Report: National Parks Serve as Powerful Economic Engines

By Beacon Staff

This week the Beacon detailed the possible ramifications of further budget cuts to national parks.

Further information has emerged recently regarding the economic impact that national parks have on the economy.

More than four million national park visitors in Montana in 2011 spent $285 million and supported 4,561 jobs in the state, according to a new National Park Service report.

“The national parks of Montana are exceptional places – from the richly scenic wilds of Glacier to the profoundly historic and emblematic Little Bighorn Battlefield. The attraction of these six natural and cultural crown jewels as havens for relaxation, exercise and learning about our national story is undeniable,” said John Wessels, regional director for the Park Service’s eight-state Intermountain Region, which includes Montana.

“Montana’s millions of park visitors, and the people of the state who live and work in communities near its national parks, are investors in these treasures of our heritage,” Wessels said.

Montana’s national parks include Glacier National Park; Yellowstone National Park; Little Bighorn Battlefield National Monument; Grant-Kohrs Ranch National Historic Site; Big Hole National Battlefield, and Bighorn Canyon National Recreation Area.
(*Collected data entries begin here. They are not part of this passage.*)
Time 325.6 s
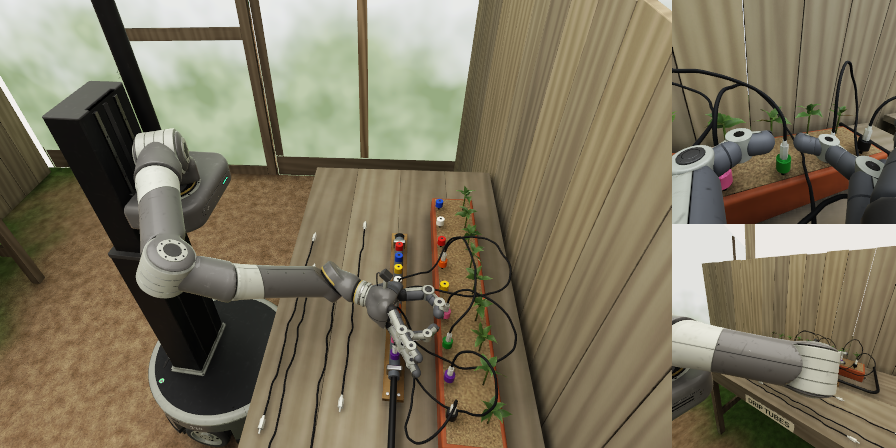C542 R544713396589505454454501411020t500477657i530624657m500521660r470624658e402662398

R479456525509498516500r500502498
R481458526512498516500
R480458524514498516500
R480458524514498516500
In 2011, these parks welcomed a combined 4,061,967 visitors.

Nationwide, visitors to the 398 units of the NPS had a combined $30 billion economic benefit that supported 252,000 jobs.

The statistics for 2011 are based on the spending of nearly 279 million national park visitors; more than one third of that total spending, or $13 billion, went directly into communities within 60 miles of a park. The numbers are on par with previous years.
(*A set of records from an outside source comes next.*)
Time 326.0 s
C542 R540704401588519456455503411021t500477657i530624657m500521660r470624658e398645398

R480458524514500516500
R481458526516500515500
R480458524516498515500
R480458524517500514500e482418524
According to the report, most visitor spending supports jobs in lodging, food, and beverage service (63 percent). Other spending categories include recreation and entertainment (17 percent), other retail (11 percent), transportation and fuel (7 percent) and wholesale and manufacturing (2 percent).

“Places like the Grand Canyon or the Statue of Liberty take our breath away and inspire us with their beauty and history, but our national parks also serve as anchors for our nation’s economy,” said Secretary of the Interior Ken Salazar. “People who visit parks need transportation, places to stay, and meals to eat – all of which support businesses and provide jobs in local communities.”

Salazar and National Park Service Director Jonathan B. Jarvis spoke earlier this week about the possible effects of mandatory budget cuts under sequestration. The cuts would result in reduced hours of operation for visitor centers, shorter seasons, and possibly closing campgrounds, hiking trails, and other recreational areas when there is insufficient staff to ensure the protection of visitors, staff and resources.

The peer-reviewed visitor spending analysis was conducted by Yue Cui, Ed Mahoney, and Teresa Herbowicz of Michigan State University for the National Park Service. The report shows $13 billion of direct spending by 279 million national park visitors in communities within 60 miles of a park. This spending supported 252,000 jobs, most of which also are in communities near national parks. Park visitor spending had a combined $30 billion impact on the U.S. economy as a whole.

The reduced services will have a direct impact on the local communities and businesses that depend on the income generated from visitors to America’s public lands, according to the NPS.